James Carroll, Distinguished Visiting Scholar in Residence, will speak on his new book "House of War", 4-6pm, C. Walsh Theatre
JAMES CARROLL was born in Chicago in 1943 and raised in Washington, D.C., where his father, an air force general, served as the director of the Defense Intelligence Agency. He attended Georgetown University before entering St. Paul’s College, the Paulist Fathers’ seminary in Washington, where he graduated with B.A. and M.A. degrees. In 1965 he studied poetry with Allen Tate at the University of Minnesota. He was a civil rights worker and community organizer in Washington and New York. In 1969 he was ordained into the priesthood.

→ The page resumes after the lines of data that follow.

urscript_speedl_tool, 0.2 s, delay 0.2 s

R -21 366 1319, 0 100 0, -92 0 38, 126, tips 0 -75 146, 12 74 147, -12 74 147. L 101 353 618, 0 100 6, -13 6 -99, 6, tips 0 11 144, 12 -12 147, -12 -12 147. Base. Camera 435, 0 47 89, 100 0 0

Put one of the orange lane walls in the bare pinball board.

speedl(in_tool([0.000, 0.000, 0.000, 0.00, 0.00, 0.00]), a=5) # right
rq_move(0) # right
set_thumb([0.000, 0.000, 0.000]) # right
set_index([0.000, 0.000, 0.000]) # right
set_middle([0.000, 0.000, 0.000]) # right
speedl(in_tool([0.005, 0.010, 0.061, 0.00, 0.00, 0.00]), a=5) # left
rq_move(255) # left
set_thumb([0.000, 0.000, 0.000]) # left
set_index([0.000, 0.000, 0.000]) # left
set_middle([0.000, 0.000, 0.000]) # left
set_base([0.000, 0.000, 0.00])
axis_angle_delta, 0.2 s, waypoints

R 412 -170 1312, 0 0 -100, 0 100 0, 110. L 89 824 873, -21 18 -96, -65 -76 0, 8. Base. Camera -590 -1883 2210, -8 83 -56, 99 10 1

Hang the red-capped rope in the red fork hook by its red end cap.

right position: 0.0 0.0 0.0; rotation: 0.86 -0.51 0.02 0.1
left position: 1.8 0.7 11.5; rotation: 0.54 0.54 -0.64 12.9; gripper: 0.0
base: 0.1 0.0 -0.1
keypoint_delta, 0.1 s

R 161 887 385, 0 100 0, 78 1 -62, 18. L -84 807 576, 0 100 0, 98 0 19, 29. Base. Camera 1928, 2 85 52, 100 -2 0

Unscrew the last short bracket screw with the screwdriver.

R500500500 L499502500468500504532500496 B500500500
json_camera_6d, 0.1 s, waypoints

The Paulists and Cardinal Cushing assigned Carroll to Boston University, where he served as Catholic chaplain from 1969 to 1974. During those years he published numerous books on religious subjects and a weekly column in the National Catholic Reporter, which earned him awards from the Catholic Press Association and other organizations. He studied poetry with George Starbuck and eventually published a book of poems. He remained active in the antiwar movement until the Vietnam War ended.
Carroll left the priesthood to become a writer. In 1974 he was a playwright-in-residence at the Berkshire Theater Festival in Stockbridge, Massachusetts. In 1976 he published his first novel, Madonna Red, which was translated into seven languages. Since then he has published eight additional novels, including Mortal Friends (1978), Prince of Peace(1984), and The City Below, a New York Times Notable Book of 1994. Carroll writes a weekly op-ed column for the Boston Globe and is an occasional contributor to numerous journals, including The New Yorker and The Atlantic Monthly. His memoir, An American Requiem: God, My Father, and the War that Came Between Us, won several prizes, including the 1996 National Book Award in non-fiction.
Carroll is a Fellow of the American Academy of Arts and Sciences and serves on its Committee for International Security Studies. He is a member of the council of PEN/New England, and he served four years as its chair. He has been a Shorenstein Fellow at the Kennedy School of Government at Harvard University and a Fellow at the Center for the Study of Values in Public Life at the Harvard Divinity School. Carroll is also a trustee of the Boston Public Library and a member of the advisory board of the International Center for Ethics, Justice, and Public Life at Brandeis University.
He lives in Boston with his wife, the novelist Alexandra Marshall, and their two grown children.